Hafslund Celsio
Hafslund Celsio will retrofit a waste-to-energy facility with a carbon removal unit.
- Contracted tons
- 99,998
- Track
- Offtake - 2025
- Total contract value
- $31.7M
- Location
- Oslo, Norway
- Delivery timeline
- 2029 – 2030

The approach
Hafslund Celsio will retrofit its waste incineration facility with a carbon capture unit. The facility currently processes approximately 350,000 tons of waste each year. The incineration process generates two types of CO₂ emissions: biogenic emissions from organic materials, such as spoiled paper and cardboard, and fossil emissions from inorganic materials, like plastics.
Currently, both types of emissions are vented as a byproduct of the incineration process. The planned retrofit will include a CO₂ capture unit that captures both types of emissions before they are vented. The captured CO₂ will be liquefied and transported by ship to the Northern Lights facility for permanent geological storage.

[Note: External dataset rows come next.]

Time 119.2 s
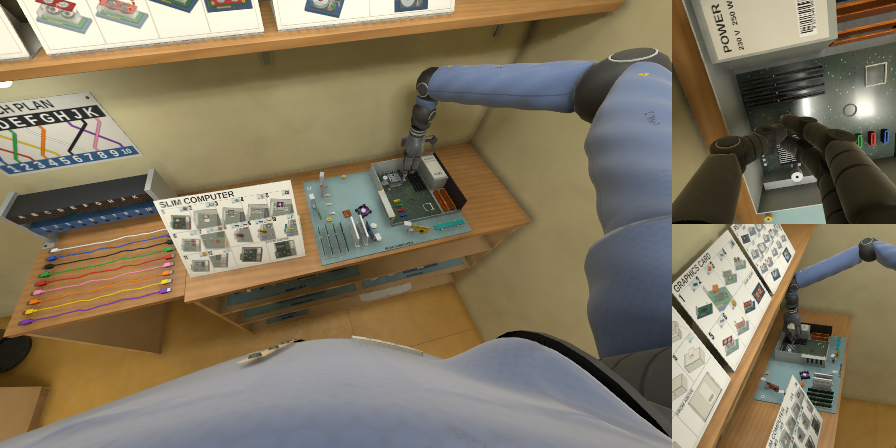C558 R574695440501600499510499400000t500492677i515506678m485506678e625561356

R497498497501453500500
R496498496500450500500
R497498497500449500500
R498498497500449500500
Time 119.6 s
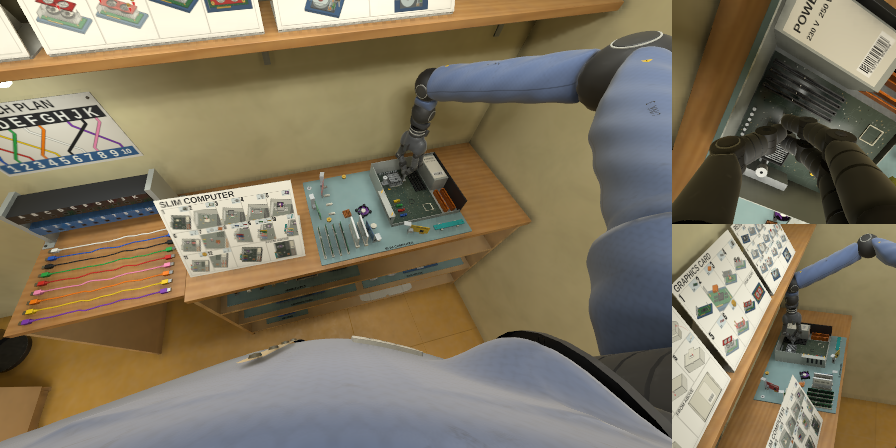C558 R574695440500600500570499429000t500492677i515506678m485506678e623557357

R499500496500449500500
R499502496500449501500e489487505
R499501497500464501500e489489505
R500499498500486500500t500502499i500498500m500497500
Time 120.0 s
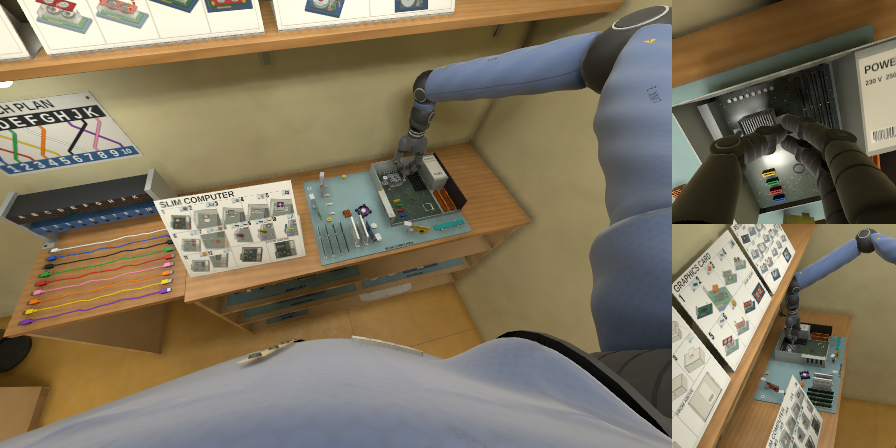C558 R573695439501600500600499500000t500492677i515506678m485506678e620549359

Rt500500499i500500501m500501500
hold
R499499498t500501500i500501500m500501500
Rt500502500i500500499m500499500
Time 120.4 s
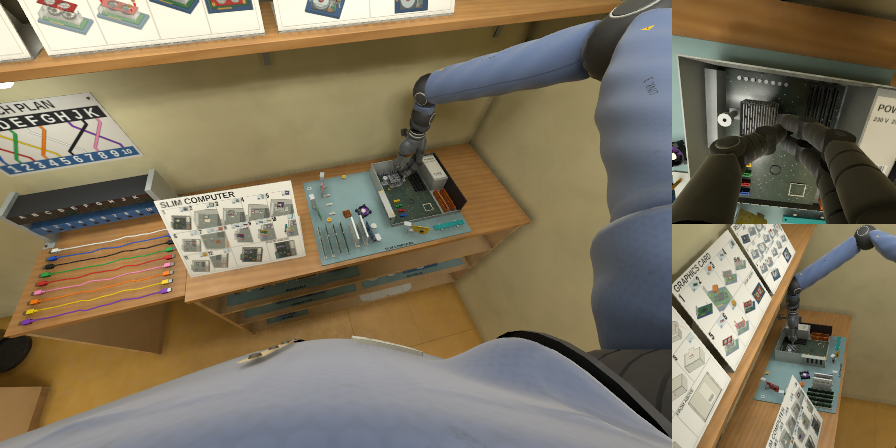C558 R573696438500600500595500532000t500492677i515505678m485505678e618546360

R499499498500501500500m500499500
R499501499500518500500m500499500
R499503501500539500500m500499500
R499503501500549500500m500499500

The case for Hafslund Celsio
When done right, waste-to-energy is the best way to manage pre-sorted, residual waste with no other useful purpose. Waste in Norway is regulated according to the EU Waste Framework Directive, which means the residual waste entering this waste-to-energy facility has had recyclable material sorted out, and is the last fraction of waste that could not be prevented, reused, or recycled. This waste, such as spoiled paper and cardboard, generates methane if left untreated. Incinerating it for heat or electricity turns methane-emitting waste into a low-carbon source of heat and electricity. Hafslund Celsio employs state-of-the-art scrubbing equipment that allows it to operate in a dense urban environment with minimal impacts on air quality.
Adding a unit to capture CO₂ from these facilities has the potential to deliver 400 million tons of carbon removal per year by 2050, in addition to driving other decarbonization benefits. The potential for carbon removal from waste-to-energy retrofits stands at around 100 million tons of CO₂ today and could exceed 400 million tons by 2050. In addition to the tons of CO₂ removed from the atmosphere, these retrofits also result in an equivalent amount of avoided fossil CO₂ emissions. In other words, it’s a two-in-one solution for carbon removal and emissions reduction.
Because most of the infrastructure already exists, retrofits can deliver affordable tons at scale. European policies have led to increased deployment of waste-to-energy facilities over traditional landfills. In Europe alone, there are approximately 500 such facilities currently operating that could be retrofitted, enabling the removal of hundreds of millions of tons of CO₂. Instead of needing to build new infrastructure for carbon removal, retrofits make the most out of existing structures.
Pricing and delivery
The total offtake amount from Frontier buyers is $31.6 million for 100,000 tons. The price accounts for both the removal itself as well as measuring, reporting and verifying (MRV) that each ton is safely and permanently stored.